Substituting F=10^12 m^-2 s^-1 and the obtained value above for [itex]\bar{v}[/itex] yields,

ρ=4 x 10^9 /m^3

However this disagrees with the value in my books which says the correct answer is 1.6 x 10^9 /m^3. I think it's a pretty straight-forward problem. Where did I go wrong?

 

[TSny]

There's a complication due to the fact that the average velocity of the neutrons emerging through the port is not the same as the average velocity of the neutrons inside the reactor. This causes a modification in the formula ##F = \rho \overline{v}##. See the middle of page 2 of these notes.

 

[xatu]

I see that the end result of the analysis yields a factor of 1/4. Using this modified formula, I then get the correct answer for the density.

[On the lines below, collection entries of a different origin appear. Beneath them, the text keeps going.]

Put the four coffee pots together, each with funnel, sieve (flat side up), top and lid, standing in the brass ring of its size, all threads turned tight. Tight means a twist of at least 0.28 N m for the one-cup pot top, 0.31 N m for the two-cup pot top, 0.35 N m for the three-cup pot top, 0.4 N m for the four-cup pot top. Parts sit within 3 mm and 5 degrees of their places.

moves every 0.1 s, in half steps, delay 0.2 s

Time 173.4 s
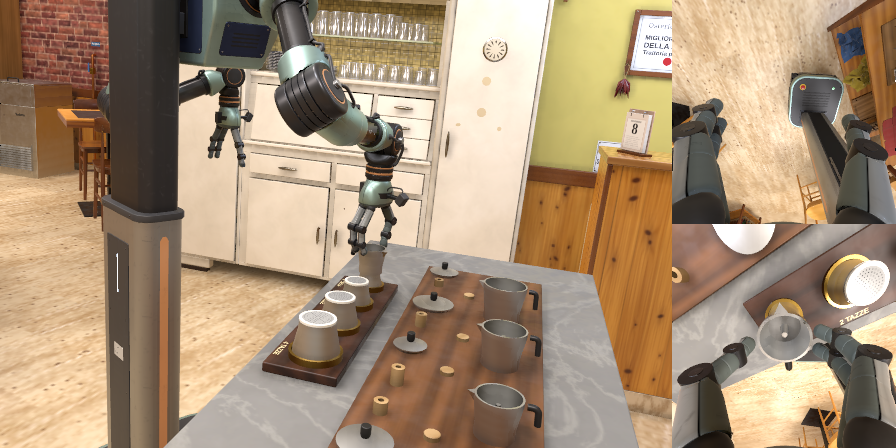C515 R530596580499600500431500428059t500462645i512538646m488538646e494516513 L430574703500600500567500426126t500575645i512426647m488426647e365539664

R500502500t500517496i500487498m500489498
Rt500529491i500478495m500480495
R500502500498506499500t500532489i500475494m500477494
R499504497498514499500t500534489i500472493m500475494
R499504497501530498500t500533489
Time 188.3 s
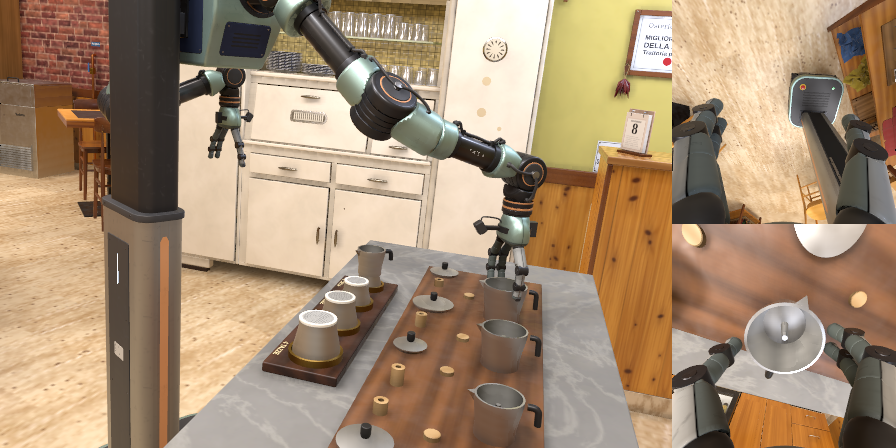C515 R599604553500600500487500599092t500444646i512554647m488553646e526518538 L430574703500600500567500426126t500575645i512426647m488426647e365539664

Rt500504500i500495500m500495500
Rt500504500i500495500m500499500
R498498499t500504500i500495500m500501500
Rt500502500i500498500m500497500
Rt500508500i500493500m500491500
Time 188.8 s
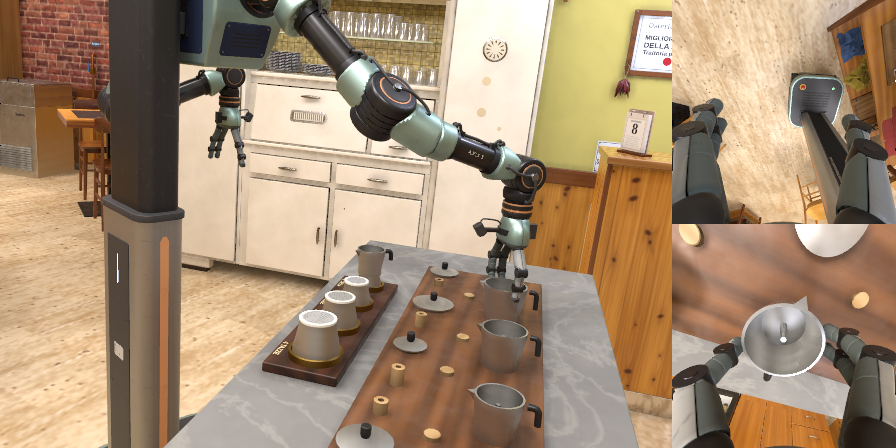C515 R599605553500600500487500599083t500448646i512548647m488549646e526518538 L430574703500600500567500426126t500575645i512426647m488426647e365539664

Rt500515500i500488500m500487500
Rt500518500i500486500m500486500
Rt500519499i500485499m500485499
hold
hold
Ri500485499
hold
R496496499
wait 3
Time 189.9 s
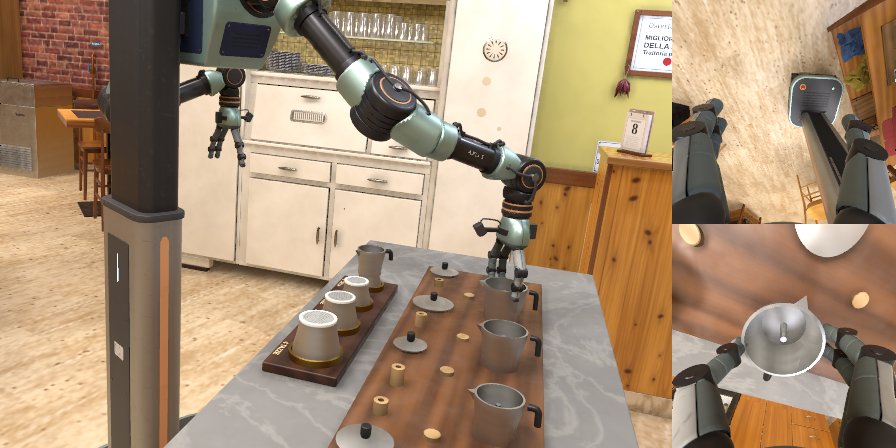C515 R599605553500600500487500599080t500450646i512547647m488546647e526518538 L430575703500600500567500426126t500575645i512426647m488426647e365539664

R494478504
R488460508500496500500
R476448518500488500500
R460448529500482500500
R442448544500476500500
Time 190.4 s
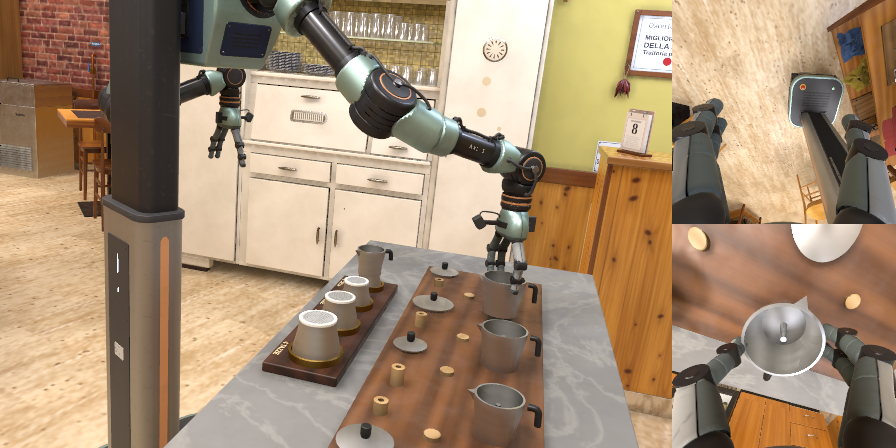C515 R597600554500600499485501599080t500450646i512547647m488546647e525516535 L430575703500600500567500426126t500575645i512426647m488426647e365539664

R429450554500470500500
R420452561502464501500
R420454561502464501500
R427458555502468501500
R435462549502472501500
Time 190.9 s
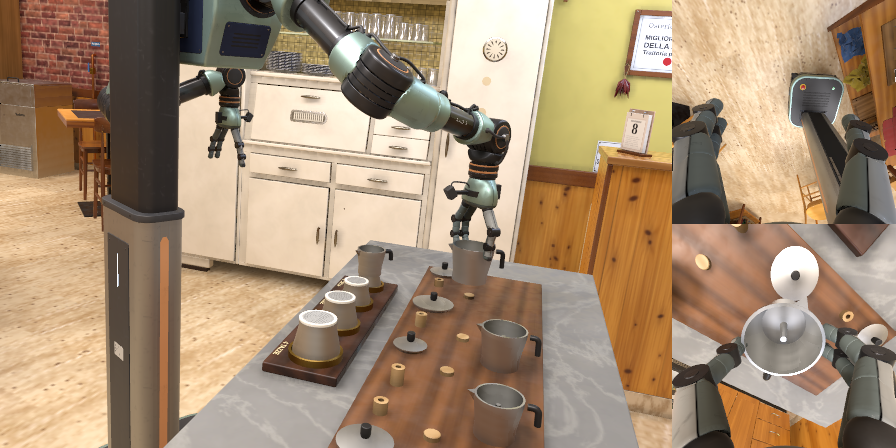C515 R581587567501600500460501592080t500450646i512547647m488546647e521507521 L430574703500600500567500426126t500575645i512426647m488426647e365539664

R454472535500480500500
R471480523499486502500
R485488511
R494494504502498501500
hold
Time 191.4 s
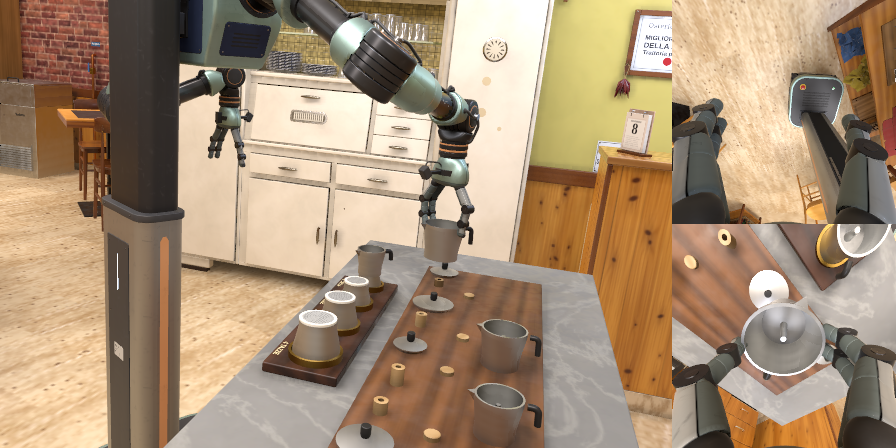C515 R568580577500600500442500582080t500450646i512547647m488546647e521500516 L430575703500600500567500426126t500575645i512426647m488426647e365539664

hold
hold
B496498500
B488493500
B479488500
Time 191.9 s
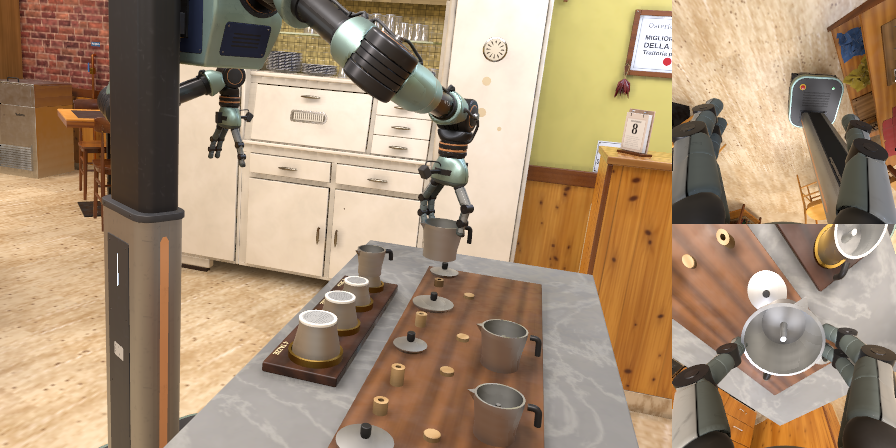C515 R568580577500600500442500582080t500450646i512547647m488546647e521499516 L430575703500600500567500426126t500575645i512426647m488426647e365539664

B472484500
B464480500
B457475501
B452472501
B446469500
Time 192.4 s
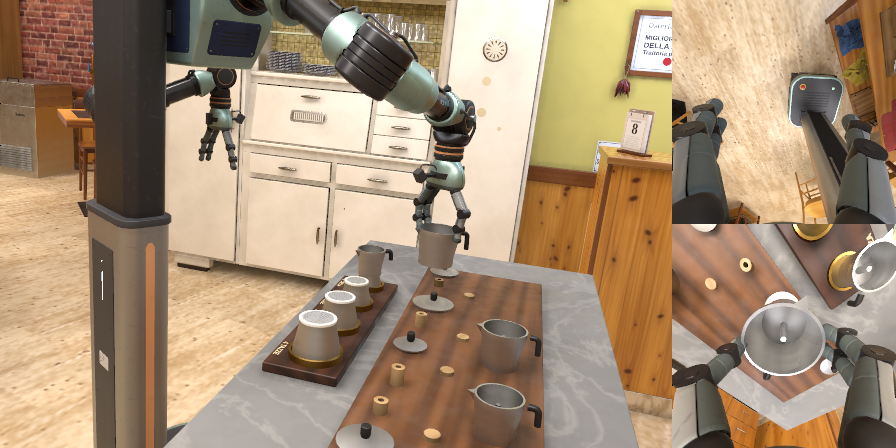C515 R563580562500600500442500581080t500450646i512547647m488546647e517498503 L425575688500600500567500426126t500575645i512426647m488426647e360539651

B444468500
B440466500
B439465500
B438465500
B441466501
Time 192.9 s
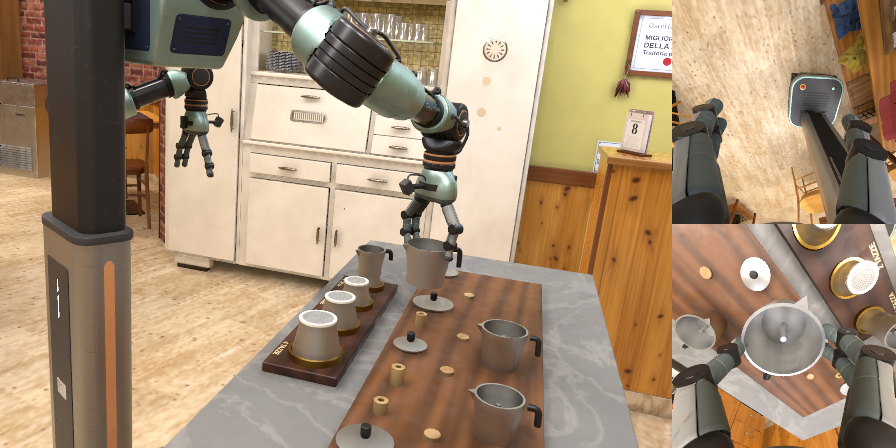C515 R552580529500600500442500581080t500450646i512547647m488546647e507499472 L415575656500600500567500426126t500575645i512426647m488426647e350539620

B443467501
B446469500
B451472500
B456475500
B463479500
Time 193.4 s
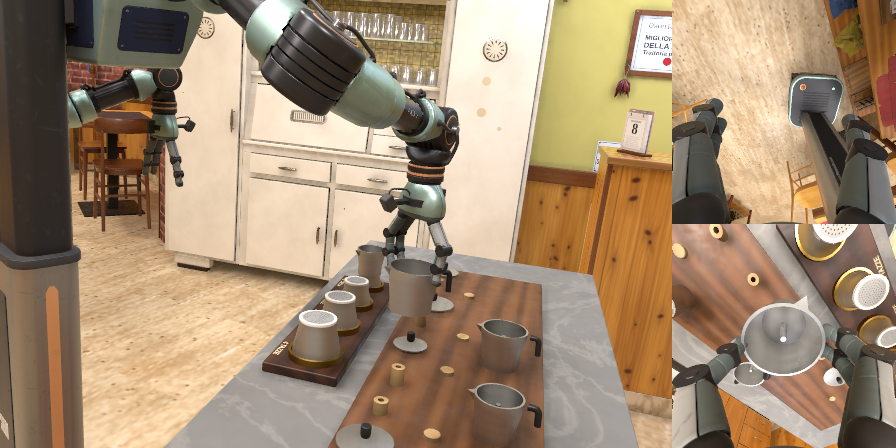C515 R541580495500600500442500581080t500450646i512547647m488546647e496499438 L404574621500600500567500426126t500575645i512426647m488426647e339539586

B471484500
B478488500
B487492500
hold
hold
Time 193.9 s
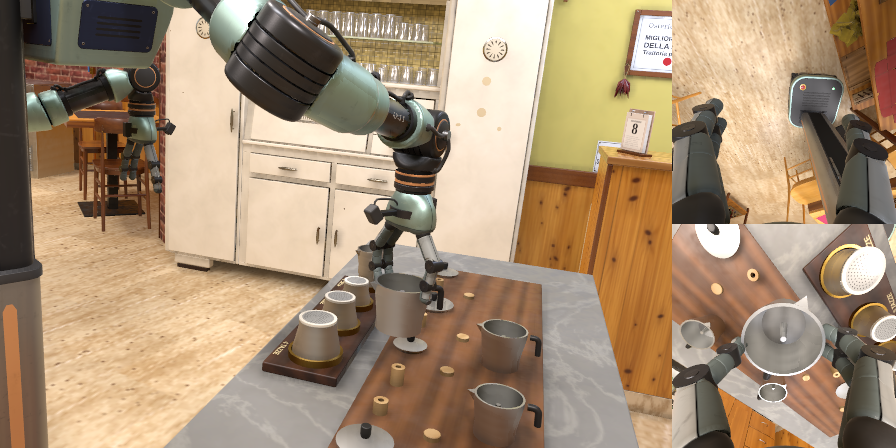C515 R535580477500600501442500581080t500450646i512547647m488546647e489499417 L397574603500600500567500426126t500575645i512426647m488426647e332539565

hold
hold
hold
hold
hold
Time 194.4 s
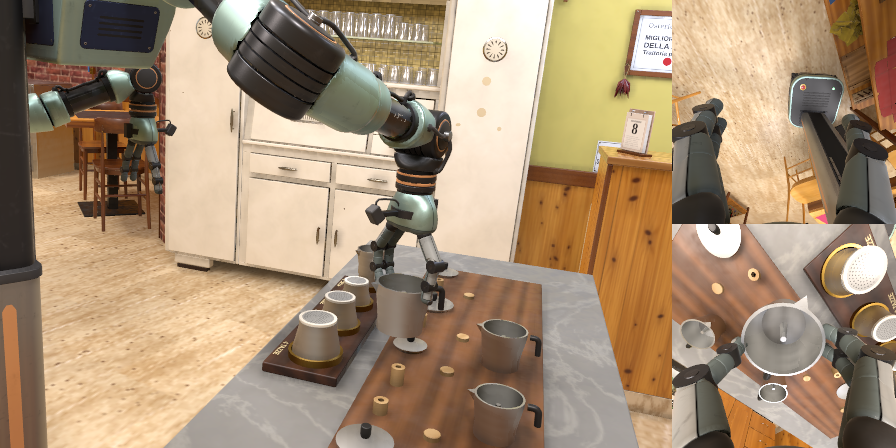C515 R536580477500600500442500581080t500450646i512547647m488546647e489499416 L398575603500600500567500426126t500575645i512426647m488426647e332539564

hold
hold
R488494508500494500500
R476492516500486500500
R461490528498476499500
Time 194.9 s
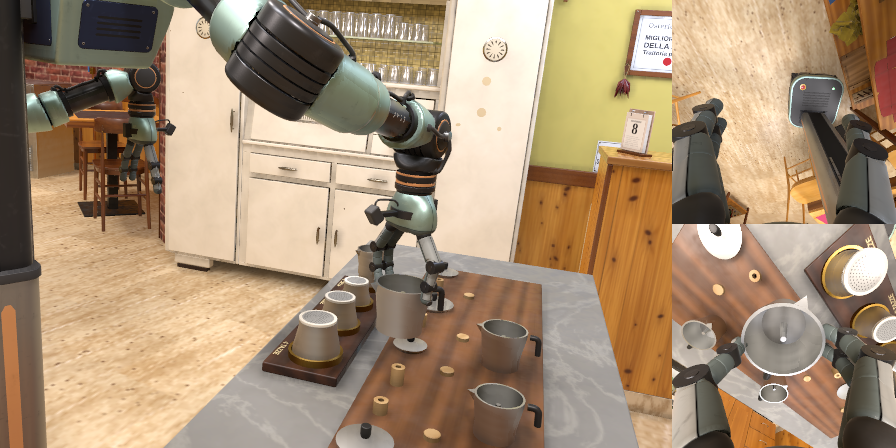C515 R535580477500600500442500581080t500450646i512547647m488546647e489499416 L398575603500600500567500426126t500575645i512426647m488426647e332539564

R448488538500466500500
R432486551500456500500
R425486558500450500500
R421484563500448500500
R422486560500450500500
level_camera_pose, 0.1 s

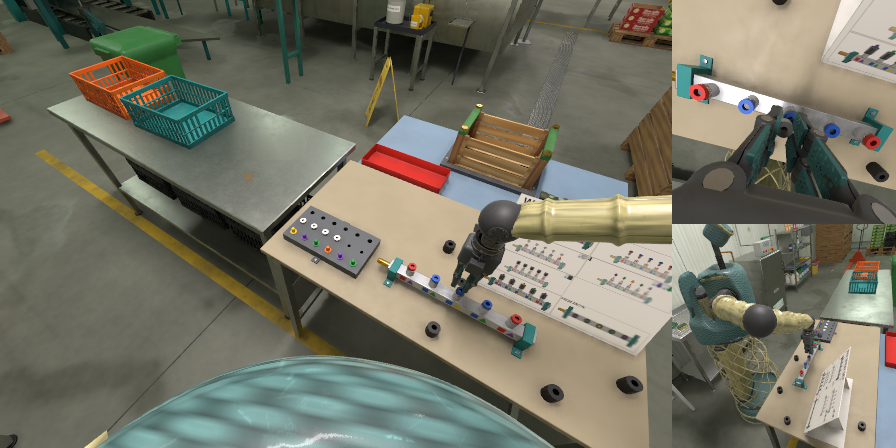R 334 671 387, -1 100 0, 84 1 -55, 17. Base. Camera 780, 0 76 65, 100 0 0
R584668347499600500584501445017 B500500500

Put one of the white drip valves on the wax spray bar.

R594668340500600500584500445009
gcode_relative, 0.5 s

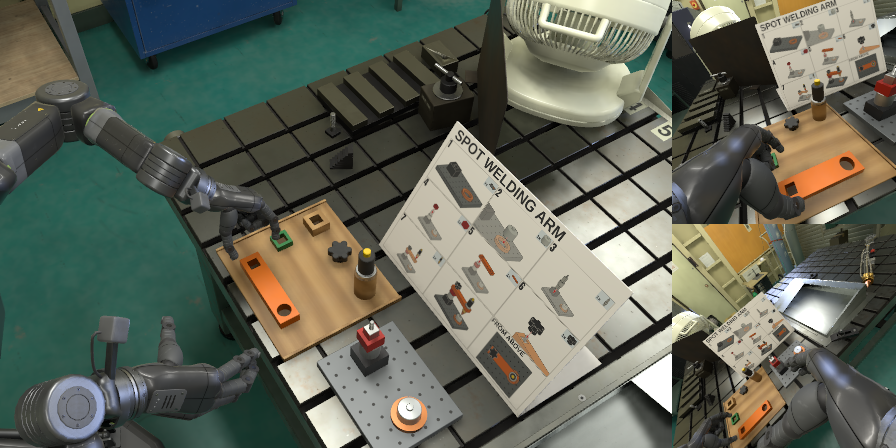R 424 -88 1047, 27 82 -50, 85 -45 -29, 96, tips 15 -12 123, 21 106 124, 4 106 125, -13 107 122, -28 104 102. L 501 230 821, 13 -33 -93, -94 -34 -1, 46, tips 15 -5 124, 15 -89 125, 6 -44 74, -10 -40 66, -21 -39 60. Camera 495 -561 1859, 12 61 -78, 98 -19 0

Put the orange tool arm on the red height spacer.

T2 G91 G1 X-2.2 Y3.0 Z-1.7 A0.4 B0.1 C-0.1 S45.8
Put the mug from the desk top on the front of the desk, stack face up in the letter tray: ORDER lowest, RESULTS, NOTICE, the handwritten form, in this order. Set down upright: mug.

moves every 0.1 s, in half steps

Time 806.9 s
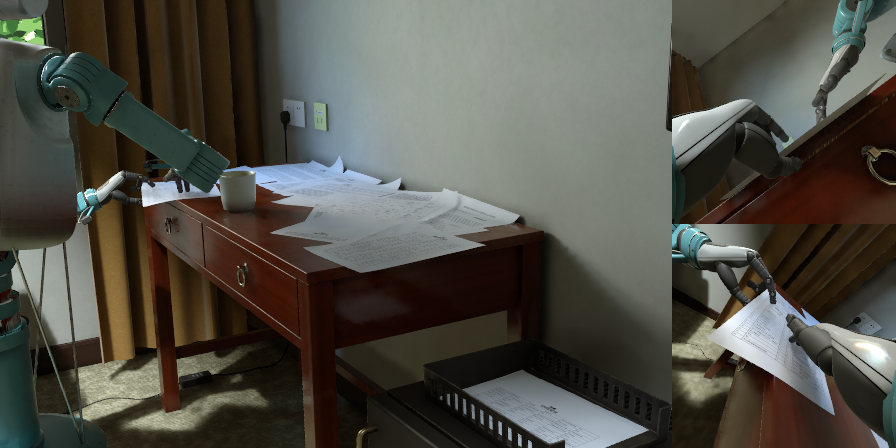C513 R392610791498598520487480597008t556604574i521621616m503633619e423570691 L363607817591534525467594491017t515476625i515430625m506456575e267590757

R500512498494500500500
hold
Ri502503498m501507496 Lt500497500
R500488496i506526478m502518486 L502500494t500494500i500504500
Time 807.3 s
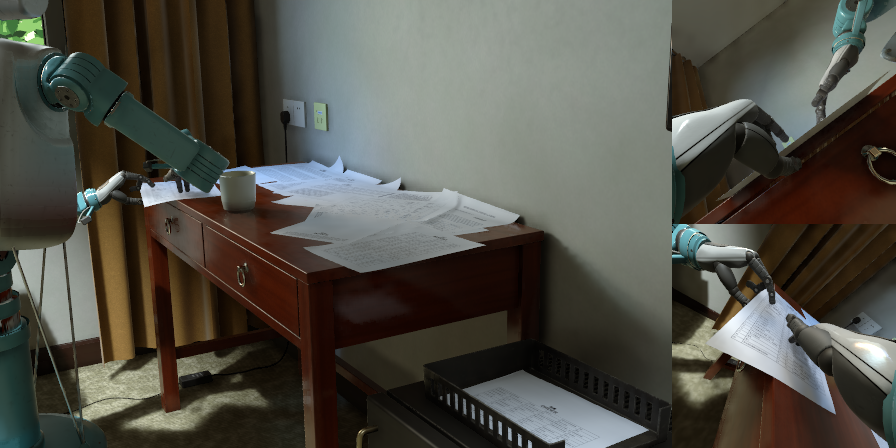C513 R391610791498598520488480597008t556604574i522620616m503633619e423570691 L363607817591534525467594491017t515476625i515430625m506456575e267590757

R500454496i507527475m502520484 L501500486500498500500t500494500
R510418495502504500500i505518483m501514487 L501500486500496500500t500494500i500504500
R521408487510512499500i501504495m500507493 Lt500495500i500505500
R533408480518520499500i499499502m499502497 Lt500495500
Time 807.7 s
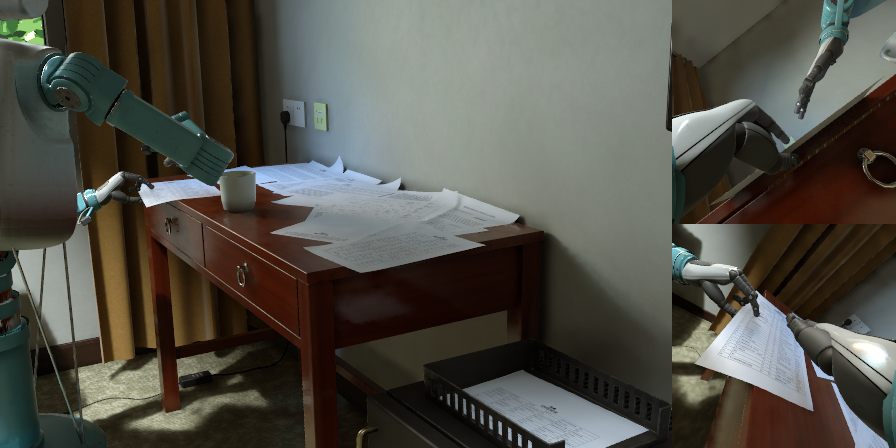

However, it's not exactly clear from where the 1/4 arises. Could you please elaborate?

 

[TSny]

Consider all particles moving toward the opening in a certain direction. Particles with greater speed are more likely to make it through the opening during a fixed time interval dt than particles with less speed. So, the distribution of speeds of particles making it through the opening is shifted somewhat towards higher speeds compared to the Maxwellian distribution.

Also, if you look at particles moving toward the opening from different directions, then those moving in a direction roughly perpendicular to the hole will have a greater chance of getting through than those moving almost parallel to the opening. So, the distribution of directions of the particles making it through the hole will not be isotropic.

You cannot expect the average speed of particles moving through the hole to be the same as the average speed ##\overline{v}## of particles in the Maxwellian distribution.

The only way that I can see why the factor is 1/4 rather than some other factor is to carry through the calculation as shown in the link.

 

[TSny]

There is one thing that confuses me about the statement of the problem. The density ##\rho## that you calculate using the formula ##F = \frac{1}{4} \rho\overline{v}## is the number density of the neutrons while they are inside the reactor in a Maxwell-Boltzmann distribution. But the problem is asking for the density in the "beam". The particles will emerge from the opening ("port") in all polar directions from θ = 0 to θ = ##\pi/2## radians and all azimuthal directions from 0 to ##2\pi## radians. So, they will spread out and the density will vary with position.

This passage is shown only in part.